Over the course of the meeting, we discussed the need to arrange the Agent Orange/dioxin linked conditions by the generations affected by the conditions. For instance, direct exposure to Agent Orange is known to cause only a certain subset of all the possible conditions dioxins can cause. Skin disease is high as are cancers and piercing headaches. Then, the children of the direct survivor, the first generation, are now susceptible to new conditions passed on through the genetic line, and so on through the second and third generations.
Where this gets increasingly complicated is in the determination of who a second and third generation survivor actually is. Consider: a young Vietnamese soldier from the North goes to fight in a heavily sprayed area in the Southern part of the country. This solider comes home after the war, has children (the second generation), and then falls sick and dies at a young age. Those children are then adopted by a caring family from the commune that the solider is from. By the time the 3rd generation children are born, one family’s history has become two, and the link backwards in time to the original exposure of Agent Orange/dioxin is that much harder to prove.
Or consider, the case of a person who is double or triple exposed.

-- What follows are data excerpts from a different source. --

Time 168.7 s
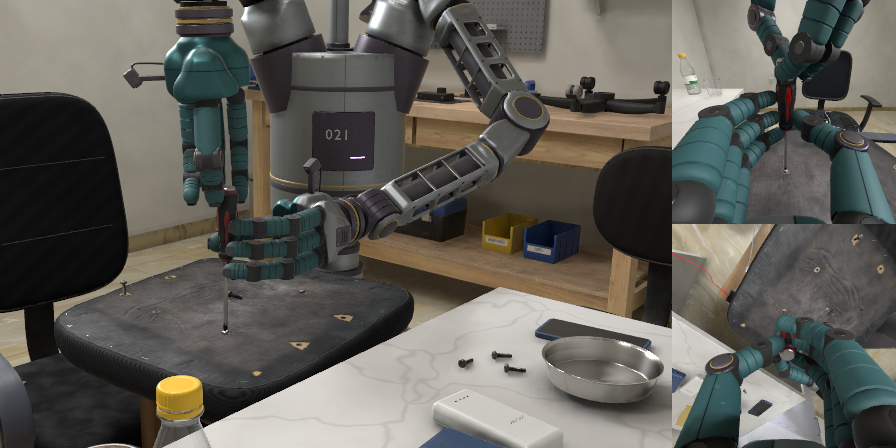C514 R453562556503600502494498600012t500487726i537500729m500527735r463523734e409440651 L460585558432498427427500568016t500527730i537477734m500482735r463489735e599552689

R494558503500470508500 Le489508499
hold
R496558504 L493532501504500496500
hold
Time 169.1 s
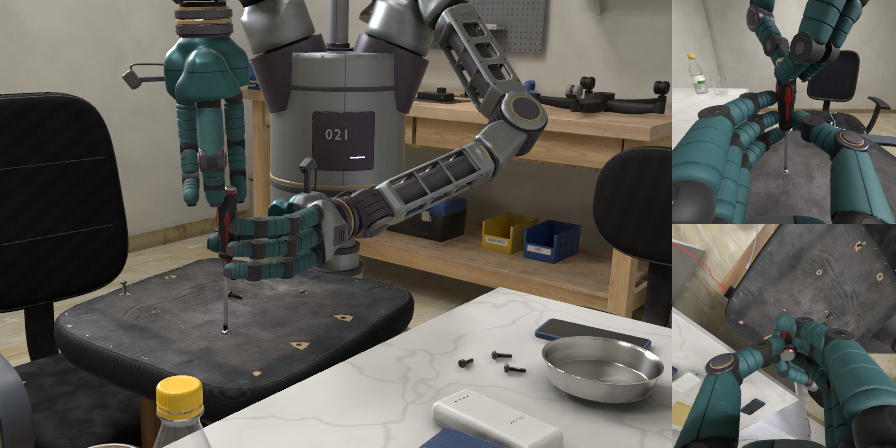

A mother who consumes food contaminated with Agent Orange passes on the dioxin to her daughter who also consumes the same food. Would the daughter’s daughter be a first or second-generation Agent Orange victim? Is double exposure additive? And would the double exposure be a higher priority than single exposure?

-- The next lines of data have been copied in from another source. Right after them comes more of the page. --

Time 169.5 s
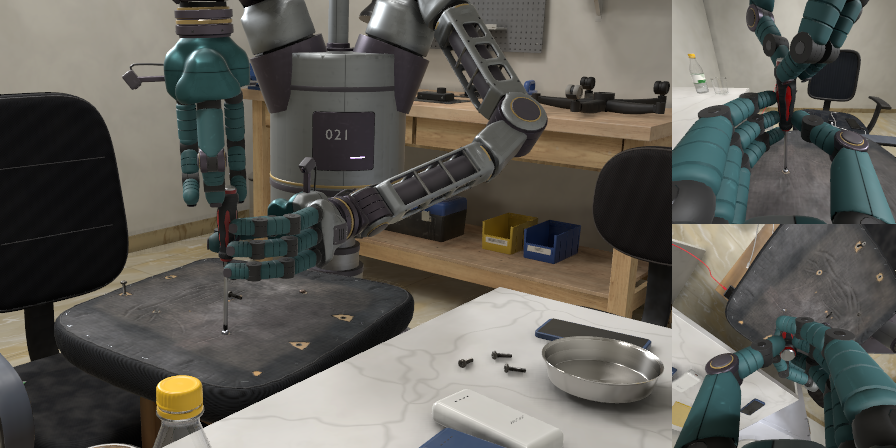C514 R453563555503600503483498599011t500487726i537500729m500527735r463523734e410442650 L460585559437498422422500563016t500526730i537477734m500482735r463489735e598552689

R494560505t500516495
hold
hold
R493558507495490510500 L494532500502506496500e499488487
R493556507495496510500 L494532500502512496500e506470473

Obviously, I do not have the answers, but then I wasn’t even able to think of these questions. All told, I walked away from this meeting with a much greater understanding of the semantic and cultural variations between Vietnamese and English. In our search for understanding of the Agent Orange issue, we can learn much from those who know it best.

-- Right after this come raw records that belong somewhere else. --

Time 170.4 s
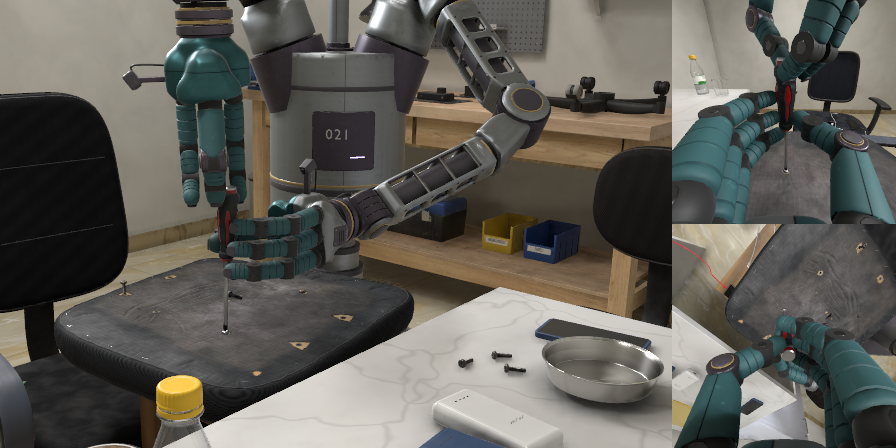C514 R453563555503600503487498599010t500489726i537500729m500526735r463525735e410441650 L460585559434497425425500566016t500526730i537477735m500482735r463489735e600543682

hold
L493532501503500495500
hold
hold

Posted By Jefferson Seth McIntyre
Posted Aug 5th, 2014
2 Comments
Rebecca S
September 3, 2014
Seth, thank you for your thoughtful write-up of this process that continues to show its complexities and nuances. The discussion on cultural definitions and perspectives on happiness is certainly an intersting one, and a key reminder of the need for local input when designing any type of survey or tool. It can be really easy to write a survey that already has an answer or desired results in mind, and the questions reflect that. Whether it is language, culture, experience, etc that differs, nothing beats local, personal experiences. It’s good that AEPD was involved in survey design. “Complex” doesn’t even begin describe what it seems you are experiencing in your time there, and more importantly, the situation facing the people of Vietnam for so many decades! Best wishes as you and AEPD continue to move the process forward.